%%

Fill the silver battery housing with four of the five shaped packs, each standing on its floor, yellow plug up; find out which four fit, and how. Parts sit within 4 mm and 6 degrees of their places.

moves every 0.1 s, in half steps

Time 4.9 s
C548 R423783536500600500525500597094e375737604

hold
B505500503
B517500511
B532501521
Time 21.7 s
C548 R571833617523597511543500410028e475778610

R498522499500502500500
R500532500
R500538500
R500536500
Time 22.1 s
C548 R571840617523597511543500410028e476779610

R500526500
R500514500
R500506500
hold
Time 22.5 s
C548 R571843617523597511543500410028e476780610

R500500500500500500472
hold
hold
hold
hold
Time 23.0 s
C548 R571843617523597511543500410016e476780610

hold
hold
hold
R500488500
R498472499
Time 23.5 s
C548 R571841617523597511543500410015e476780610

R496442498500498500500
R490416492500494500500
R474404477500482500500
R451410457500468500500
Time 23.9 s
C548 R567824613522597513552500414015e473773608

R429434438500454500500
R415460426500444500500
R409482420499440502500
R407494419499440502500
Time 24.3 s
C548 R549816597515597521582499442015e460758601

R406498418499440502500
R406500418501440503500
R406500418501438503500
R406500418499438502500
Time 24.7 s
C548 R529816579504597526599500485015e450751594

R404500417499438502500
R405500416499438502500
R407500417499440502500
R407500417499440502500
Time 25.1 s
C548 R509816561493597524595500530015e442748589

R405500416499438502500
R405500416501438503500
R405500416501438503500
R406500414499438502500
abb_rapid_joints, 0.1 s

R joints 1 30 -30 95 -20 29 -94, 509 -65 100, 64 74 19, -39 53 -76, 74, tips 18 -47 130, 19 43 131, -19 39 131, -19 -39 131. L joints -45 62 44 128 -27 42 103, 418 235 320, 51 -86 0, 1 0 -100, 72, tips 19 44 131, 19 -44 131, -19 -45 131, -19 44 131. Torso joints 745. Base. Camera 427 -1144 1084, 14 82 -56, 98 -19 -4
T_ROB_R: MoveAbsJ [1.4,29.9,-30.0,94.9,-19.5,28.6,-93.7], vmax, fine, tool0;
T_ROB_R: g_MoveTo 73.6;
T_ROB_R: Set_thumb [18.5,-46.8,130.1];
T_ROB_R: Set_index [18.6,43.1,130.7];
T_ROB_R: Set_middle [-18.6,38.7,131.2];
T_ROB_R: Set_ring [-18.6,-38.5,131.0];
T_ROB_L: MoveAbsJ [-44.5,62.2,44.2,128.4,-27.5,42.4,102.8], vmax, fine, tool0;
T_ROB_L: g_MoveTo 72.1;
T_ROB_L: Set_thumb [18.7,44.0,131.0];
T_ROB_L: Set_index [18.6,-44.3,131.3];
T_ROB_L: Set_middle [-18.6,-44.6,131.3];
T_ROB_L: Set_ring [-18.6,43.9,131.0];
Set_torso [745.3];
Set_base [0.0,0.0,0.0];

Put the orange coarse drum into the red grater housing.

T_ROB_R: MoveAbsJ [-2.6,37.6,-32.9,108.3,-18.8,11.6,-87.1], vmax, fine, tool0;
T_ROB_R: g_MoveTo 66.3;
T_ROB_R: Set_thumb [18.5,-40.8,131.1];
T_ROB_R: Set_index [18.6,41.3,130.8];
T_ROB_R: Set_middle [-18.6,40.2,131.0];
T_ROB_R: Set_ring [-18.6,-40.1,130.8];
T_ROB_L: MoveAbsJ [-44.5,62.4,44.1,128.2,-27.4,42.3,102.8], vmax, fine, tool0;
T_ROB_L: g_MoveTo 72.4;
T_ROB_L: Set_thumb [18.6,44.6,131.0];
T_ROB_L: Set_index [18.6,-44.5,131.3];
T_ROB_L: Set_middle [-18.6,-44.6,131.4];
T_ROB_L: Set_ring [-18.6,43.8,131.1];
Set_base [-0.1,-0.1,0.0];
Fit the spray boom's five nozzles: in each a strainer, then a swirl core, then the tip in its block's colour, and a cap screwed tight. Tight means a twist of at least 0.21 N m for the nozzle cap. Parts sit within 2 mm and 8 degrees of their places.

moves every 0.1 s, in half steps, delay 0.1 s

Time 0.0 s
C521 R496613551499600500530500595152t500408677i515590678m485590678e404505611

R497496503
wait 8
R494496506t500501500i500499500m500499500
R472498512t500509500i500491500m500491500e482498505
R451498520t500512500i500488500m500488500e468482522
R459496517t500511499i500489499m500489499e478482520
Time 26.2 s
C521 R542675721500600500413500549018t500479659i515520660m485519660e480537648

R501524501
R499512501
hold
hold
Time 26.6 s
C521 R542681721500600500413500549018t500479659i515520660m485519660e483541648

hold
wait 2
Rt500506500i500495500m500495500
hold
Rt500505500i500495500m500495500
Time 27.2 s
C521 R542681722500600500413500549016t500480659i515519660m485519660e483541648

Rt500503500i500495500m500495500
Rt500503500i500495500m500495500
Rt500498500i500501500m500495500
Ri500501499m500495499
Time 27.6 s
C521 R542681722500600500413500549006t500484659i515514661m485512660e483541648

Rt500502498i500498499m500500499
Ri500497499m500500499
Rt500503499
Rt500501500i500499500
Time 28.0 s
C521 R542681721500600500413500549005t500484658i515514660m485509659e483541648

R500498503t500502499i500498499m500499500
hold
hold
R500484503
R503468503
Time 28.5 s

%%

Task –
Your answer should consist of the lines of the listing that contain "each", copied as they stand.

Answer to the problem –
Fill the silver battery housing with four of the five shaped packs, each standing on its floor, yellow plug up; find out which four fit, and how. Parts sit within 4 mm and 6 degrees of their places.
Fit the spray boom's five nozzles: in each a strainer, then a swirl core, then the tip in its block's colour, and a cap screwed tight. Tight means a twist of at least 0.21 N m for the nozzle cap. Parts sit within 2 mm and 8 degrees of their places.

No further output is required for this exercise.